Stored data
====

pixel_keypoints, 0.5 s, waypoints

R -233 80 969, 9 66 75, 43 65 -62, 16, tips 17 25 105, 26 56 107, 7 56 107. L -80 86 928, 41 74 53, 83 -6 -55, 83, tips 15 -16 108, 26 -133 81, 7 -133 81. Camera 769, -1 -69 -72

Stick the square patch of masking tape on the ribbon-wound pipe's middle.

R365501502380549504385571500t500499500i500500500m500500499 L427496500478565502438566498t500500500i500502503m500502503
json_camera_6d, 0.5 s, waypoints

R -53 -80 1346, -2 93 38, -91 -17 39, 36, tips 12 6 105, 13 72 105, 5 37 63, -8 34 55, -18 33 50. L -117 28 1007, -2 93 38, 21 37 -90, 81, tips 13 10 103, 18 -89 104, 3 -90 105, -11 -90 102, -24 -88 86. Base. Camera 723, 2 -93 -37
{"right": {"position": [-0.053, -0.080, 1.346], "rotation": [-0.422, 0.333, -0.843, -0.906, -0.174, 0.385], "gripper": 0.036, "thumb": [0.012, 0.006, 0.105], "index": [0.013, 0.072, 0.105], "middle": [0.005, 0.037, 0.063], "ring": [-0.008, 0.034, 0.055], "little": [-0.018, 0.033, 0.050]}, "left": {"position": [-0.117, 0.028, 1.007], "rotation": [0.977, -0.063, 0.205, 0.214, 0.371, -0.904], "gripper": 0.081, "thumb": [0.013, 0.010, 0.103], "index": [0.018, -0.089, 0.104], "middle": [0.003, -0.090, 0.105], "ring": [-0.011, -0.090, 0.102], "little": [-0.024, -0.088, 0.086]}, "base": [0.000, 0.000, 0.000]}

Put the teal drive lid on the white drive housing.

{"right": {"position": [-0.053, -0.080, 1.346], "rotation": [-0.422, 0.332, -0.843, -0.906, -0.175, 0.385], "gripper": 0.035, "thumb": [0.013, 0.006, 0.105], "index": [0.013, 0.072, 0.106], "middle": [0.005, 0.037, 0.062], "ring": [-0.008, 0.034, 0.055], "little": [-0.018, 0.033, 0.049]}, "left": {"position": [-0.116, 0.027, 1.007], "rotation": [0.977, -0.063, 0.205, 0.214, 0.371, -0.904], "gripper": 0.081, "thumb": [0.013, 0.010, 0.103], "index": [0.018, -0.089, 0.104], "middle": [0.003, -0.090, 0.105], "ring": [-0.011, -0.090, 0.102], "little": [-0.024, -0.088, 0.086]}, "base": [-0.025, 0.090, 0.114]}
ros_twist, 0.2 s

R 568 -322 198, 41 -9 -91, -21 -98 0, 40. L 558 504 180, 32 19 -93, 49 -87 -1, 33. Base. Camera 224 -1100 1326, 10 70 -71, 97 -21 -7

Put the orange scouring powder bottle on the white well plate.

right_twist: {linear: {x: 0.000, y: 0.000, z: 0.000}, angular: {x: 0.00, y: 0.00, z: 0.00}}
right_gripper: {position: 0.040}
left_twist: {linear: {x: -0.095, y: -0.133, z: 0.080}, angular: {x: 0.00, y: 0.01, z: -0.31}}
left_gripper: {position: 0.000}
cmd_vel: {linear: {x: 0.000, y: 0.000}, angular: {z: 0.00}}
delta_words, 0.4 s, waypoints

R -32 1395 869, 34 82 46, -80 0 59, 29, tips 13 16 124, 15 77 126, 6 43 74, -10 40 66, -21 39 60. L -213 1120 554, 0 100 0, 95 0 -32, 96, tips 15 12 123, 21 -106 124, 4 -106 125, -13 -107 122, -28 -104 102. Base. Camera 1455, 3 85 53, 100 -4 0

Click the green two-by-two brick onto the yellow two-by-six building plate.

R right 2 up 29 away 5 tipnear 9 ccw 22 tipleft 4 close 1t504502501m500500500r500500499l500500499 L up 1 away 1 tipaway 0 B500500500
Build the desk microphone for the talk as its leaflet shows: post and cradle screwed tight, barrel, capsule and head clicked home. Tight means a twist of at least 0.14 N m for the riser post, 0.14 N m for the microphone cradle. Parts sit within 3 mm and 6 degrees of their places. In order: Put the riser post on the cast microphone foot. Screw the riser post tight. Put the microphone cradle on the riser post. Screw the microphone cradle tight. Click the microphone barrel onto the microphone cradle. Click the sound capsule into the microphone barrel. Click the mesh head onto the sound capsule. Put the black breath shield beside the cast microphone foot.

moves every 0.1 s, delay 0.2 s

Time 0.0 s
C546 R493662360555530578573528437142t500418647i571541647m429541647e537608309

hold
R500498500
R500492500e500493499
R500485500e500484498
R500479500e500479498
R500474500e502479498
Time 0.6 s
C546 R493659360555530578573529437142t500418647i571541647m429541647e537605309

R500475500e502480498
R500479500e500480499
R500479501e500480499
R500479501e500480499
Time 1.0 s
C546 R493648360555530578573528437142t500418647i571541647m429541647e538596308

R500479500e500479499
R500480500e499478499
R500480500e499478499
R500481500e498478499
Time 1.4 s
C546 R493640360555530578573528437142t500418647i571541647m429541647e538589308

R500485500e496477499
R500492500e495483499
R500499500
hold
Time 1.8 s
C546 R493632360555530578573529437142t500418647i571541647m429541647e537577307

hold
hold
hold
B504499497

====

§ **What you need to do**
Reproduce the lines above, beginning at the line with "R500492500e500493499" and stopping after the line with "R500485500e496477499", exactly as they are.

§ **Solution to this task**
R500492500e500493499
R500485500e500484498
R500479500e500479498
R500474500e502479498
Time 0.6 s
C546 R493659360555530578573529437142t500418647i571541647m429541647e537605309

R500475500e502480498
R500479500e500480499
R500479501e500480499
R500479501e500480499
Time 1.0 s
C546 R493648360555530578573528437142t500418647i571541647m429541647e538596308

R500479500e500479499
R500480500e499478499
R500480500e499478499
R500481500e498478499
Time 1.4 s
C546 R493640360555530578573528437142t500418647i571541647m429541647e538589308

R500485500e496477499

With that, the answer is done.